The effect of this on Xiangzi, who was told nothing, was the loss of a lot of sleep, as Huniu attempted to recapture her youth on his body.
B
y June the compound was silent during the day. The children went out early with their splintered baskets to scavenge the area, returning with what they could find by nine o’clock, when the blistering sun had begun to crack the skin on their scrawny backs, and eat whatever their parents had for them. Then the older boys would buy—if they could scrape together even a bit of cash—or steal chunks of ice to resell. If no money was to be found, they’d go in groups down to the moat for a bath, stopping along the way to pilfer a few lumps of coal at the train station or catch dragonflies or cicadas to sell to the children of the rich. The younger children, who dared not wander far from home, would play with locust beetles near the compound gate or dig up larva. With the children and the men all away from the house, the women stayed indoors, naked to the waist, unwilling to go outside, not out of a sense of shame but because the sun-baked ground burned the soles of their feet.
The men and children trickled back shortly before sunset, when the walls cast their shadows and cool breezes rose up, while the stored-up heat turned the rooms into steamers. They sat outside waiting for the women to cook the evening meal. The yard would be as lively as a marketplace but with no wares to sell. A day’s heat and empty stomachs had pushed the men’s tempers to the boiling point. One careless word could easily lead to a beating—children or wives, it made little difference—or at the very least an angry outburst. This would last till dinner was over, when some of the children would fall asleep in the yard and others would run out to play in the street. When they had a meal under their belts, the men’s mood would improve enough for some of them to gather in threes and fours to complain about the day’s hardships. For those who had nothing to eat, it was too late to pawn or sell anything—if they had anything to pawn or sell in the first place—so they would throw themselves down on their beds, ignoring the heat, and lie there in morose silence or fill the air with their curses. Teary-eyed women would visit neighbors and, if they were lucky, return with crumpled twenty-cent notes. Clutching the treasured notes in their hands, they’d buy some cheap fixings for a pot of gruel to feed their families.

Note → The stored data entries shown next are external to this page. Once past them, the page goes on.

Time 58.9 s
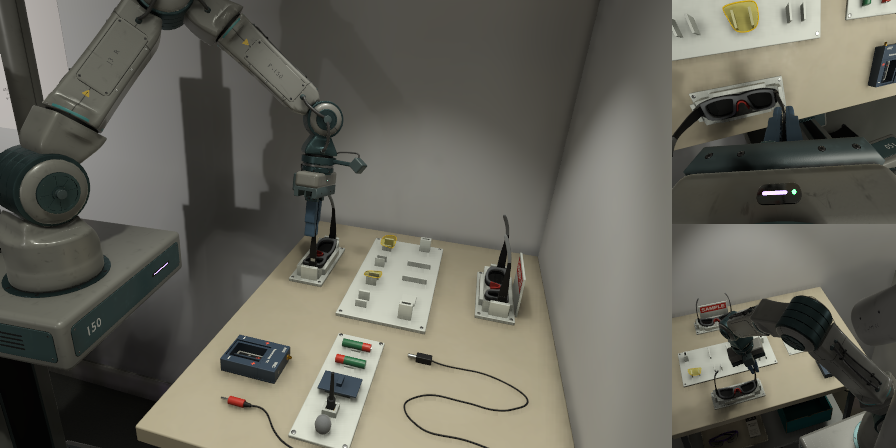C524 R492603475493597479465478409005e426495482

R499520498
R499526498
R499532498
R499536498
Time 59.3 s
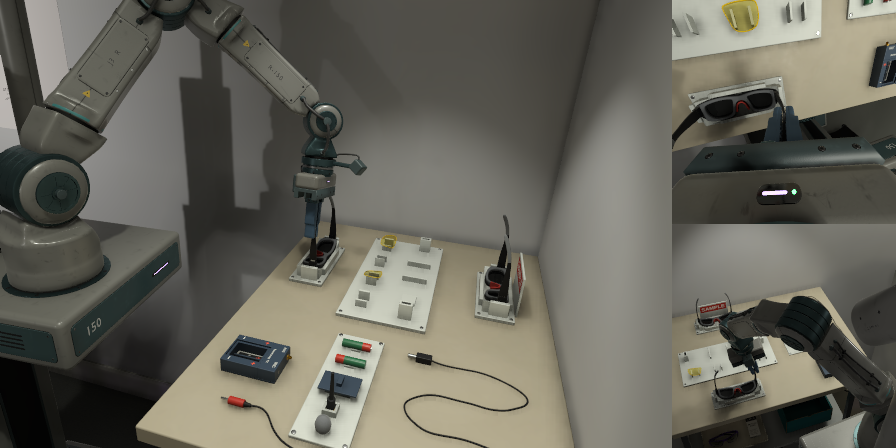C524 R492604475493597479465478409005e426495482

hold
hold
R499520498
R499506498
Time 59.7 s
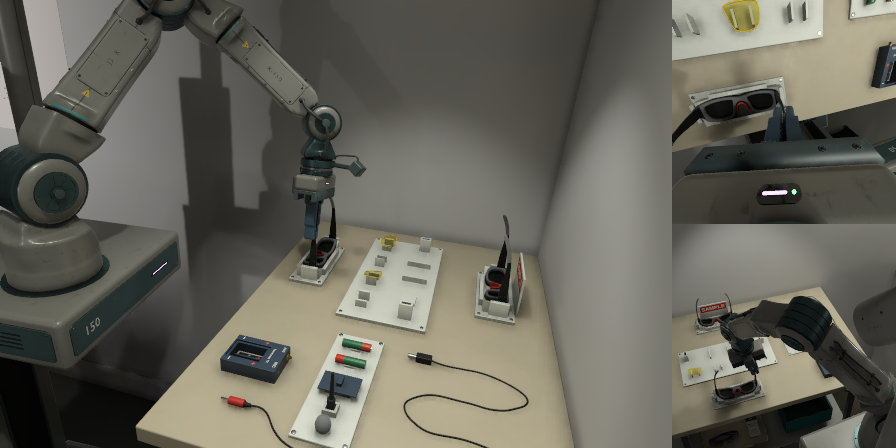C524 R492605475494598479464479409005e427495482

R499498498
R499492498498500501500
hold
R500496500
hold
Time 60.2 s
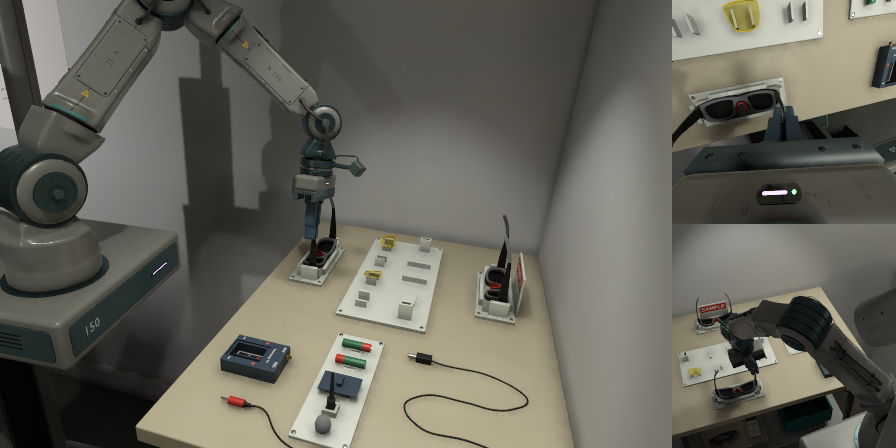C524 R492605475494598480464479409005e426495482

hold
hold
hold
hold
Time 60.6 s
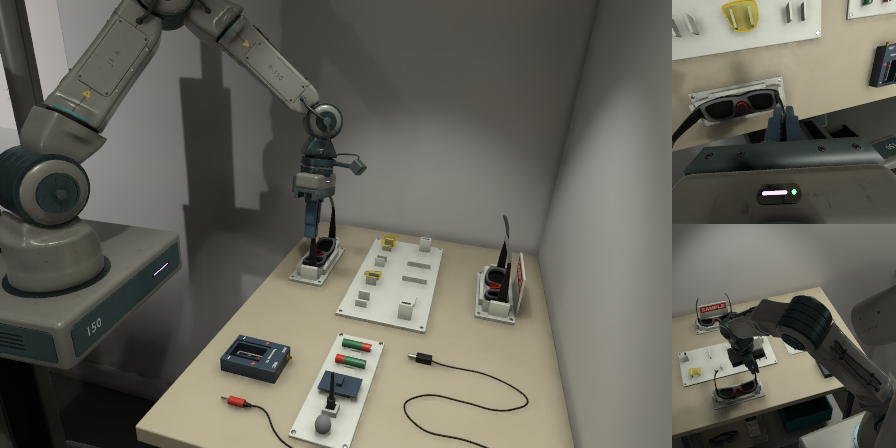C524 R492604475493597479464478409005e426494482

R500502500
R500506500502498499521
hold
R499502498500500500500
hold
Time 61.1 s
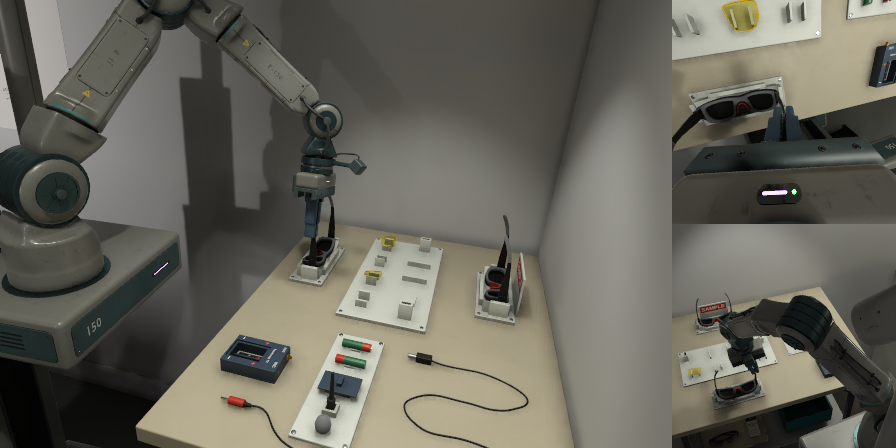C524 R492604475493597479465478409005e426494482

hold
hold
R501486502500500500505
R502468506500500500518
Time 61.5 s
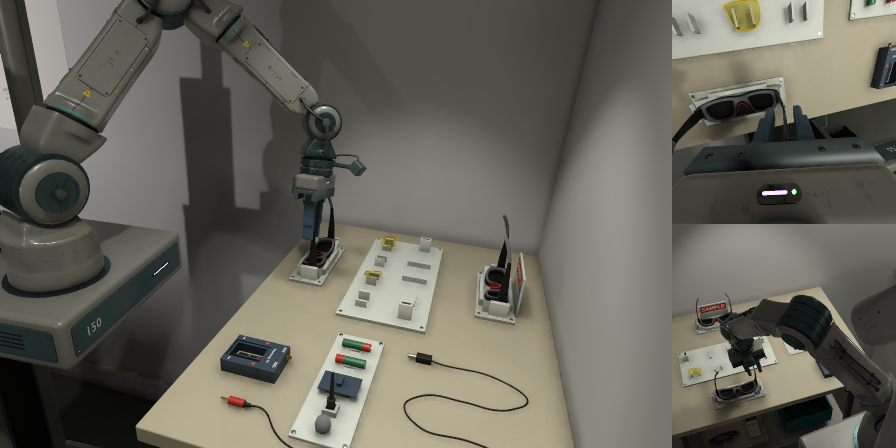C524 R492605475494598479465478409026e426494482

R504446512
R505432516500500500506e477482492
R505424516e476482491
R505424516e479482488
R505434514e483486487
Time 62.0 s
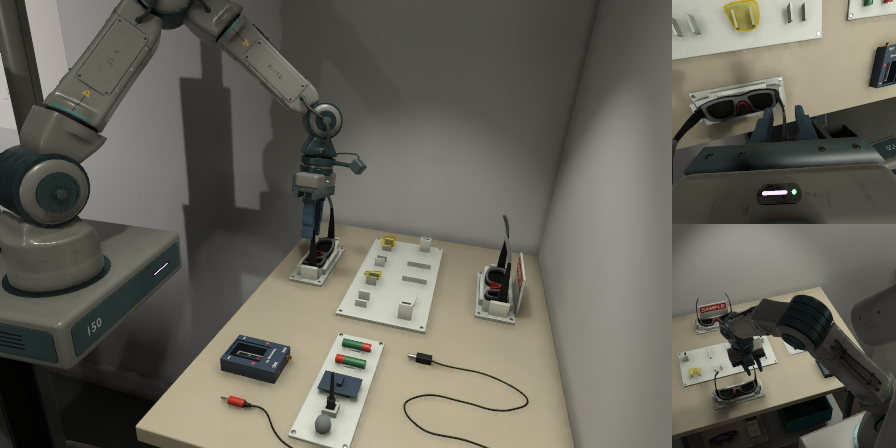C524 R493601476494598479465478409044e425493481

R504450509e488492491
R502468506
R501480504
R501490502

This was not the sort of life Huniu and Fuzi led. Huniu was pregnant—this time for real. Xiangzi went out early, leaving her to get out of bed by eight or nine o’clock, in accord with the mistaken belief that pregnant women should move around as little as possible. But that belief was only one reason for her indolence; pregnancy was also a status symbol. While the neighbor women had to be up working early, she could lie in bed doing nothing as long as she wanted. When night fell, she took a stool out onto the street to enjoy the evening breezes and not go back inside until almost everyone else was asleep in bed. It was beneath her to engage any of them in conversation.
Fuzi also spent her mornings in bed, but for a different reason: she was afraid of the looks the men in the compound gave her, so she did not leave the house till they had all gone to work. Then she either visited Huniu or went out for a walk alone, since she was her own best advertisement. At night, in order to escape notice by her neighbors, she roamed the streets, not stealing back home until they were all in bed.

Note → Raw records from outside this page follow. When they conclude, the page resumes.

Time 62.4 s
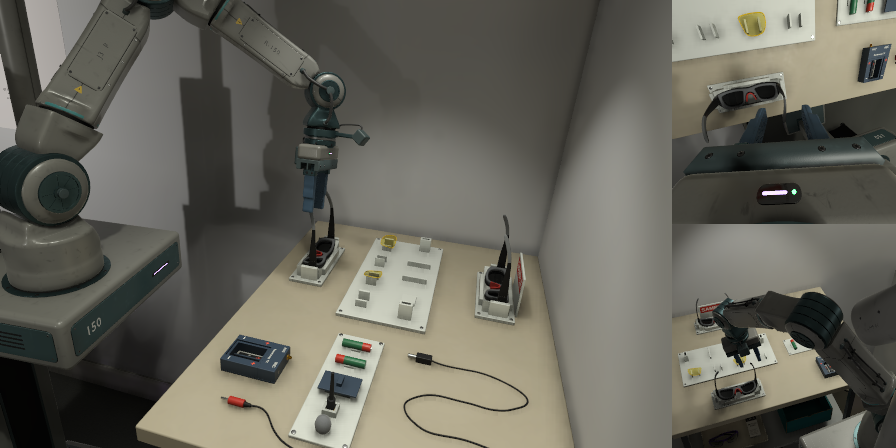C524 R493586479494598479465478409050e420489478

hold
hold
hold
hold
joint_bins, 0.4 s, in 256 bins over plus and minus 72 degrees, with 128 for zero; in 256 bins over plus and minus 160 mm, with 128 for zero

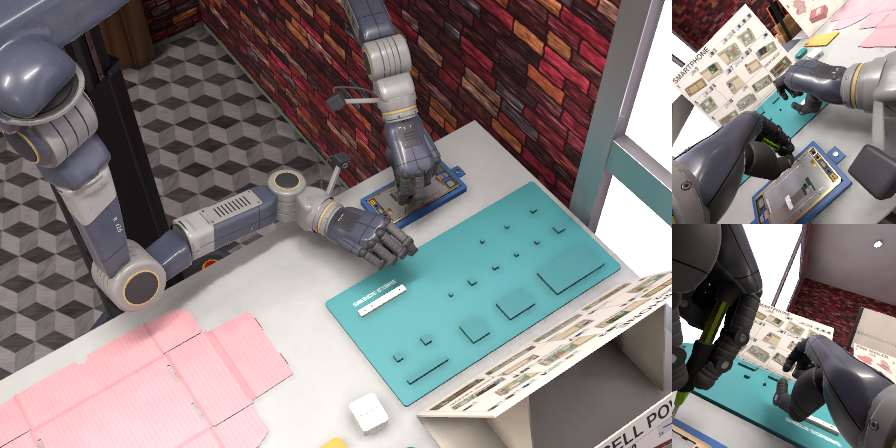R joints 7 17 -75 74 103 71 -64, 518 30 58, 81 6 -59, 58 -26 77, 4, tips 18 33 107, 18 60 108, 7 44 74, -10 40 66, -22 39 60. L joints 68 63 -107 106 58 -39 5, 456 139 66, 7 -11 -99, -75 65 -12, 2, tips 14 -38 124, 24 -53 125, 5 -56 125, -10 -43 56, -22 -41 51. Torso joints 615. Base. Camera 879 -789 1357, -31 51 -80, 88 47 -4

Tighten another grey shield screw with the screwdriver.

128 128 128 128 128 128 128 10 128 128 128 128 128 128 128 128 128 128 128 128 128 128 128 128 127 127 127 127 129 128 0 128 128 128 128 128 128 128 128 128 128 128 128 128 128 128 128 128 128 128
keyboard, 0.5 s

Among the men, Xiangzi and Er Qiangzi were the exceptions. Xiangzi hated the idea of walking into the compound and shuddered at the thought of entering his own room. The unending talk in the compound always put him out of sorts, and he longed for a quiet place to be by himself. At home it seemed to him that Huniu was truly living up to her name. He nearly choked on the heat, the oppressive atmosphere, and the tigress who lived there the moment he walked inside. Before Huniu had someone to keep her company, he had been forced to come home early to avoid an argument. But now that she had loosened her grip on him, he could, and did, stay out late.

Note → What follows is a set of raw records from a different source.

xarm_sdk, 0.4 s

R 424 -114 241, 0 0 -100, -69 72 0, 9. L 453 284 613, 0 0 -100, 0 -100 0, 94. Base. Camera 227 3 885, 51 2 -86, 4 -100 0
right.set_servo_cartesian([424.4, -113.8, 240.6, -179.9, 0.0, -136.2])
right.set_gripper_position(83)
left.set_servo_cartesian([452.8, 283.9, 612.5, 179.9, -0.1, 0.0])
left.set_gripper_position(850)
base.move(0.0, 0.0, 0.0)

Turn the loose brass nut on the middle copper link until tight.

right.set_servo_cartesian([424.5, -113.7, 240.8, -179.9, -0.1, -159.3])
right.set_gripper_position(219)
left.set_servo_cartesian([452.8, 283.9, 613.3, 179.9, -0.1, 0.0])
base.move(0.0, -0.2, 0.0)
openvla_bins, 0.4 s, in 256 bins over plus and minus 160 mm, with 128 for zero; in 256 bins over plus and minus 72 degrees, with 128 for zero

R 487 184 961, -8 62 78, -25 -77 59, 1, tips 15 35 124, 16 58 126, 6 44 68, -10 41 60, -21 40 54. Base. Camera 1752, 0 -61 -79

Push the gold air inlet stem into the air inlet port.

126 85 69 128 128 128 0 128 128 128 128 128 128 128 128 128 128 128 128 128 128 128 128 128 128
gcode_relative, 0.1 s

As for Er Qiangzi, who stayed away most of the time, his daughter’s trade shamed him too much to show his face in the compound. But since he was incapable of supporting his children, he could not stop her from doing what she did. Best for him to stay away. The phrase “out of sight, out of mind” said it best. Some of the time he deeply resented his daughter; if she had been a man, she would not have made such a spectacle of herself. Why, as a female, had she been born into this family? Other times he took pity on a daughter who was forced to sell her body in order to feed her brothers. But resentment or fondness, what difference did it make? When he was drunk and broke, he neither hated nor pitied her, but came to her for money. At such times he saw her as a wage earner, and as her father, he had the right to claim some of her earnings. He also had to keep up appearances, and since everyone else looked down on her, he must do the same. Cursing and verbally abusing her as he pressed her for money would show everyone that he—Er Qiangzi—knew how shameless his daughter was.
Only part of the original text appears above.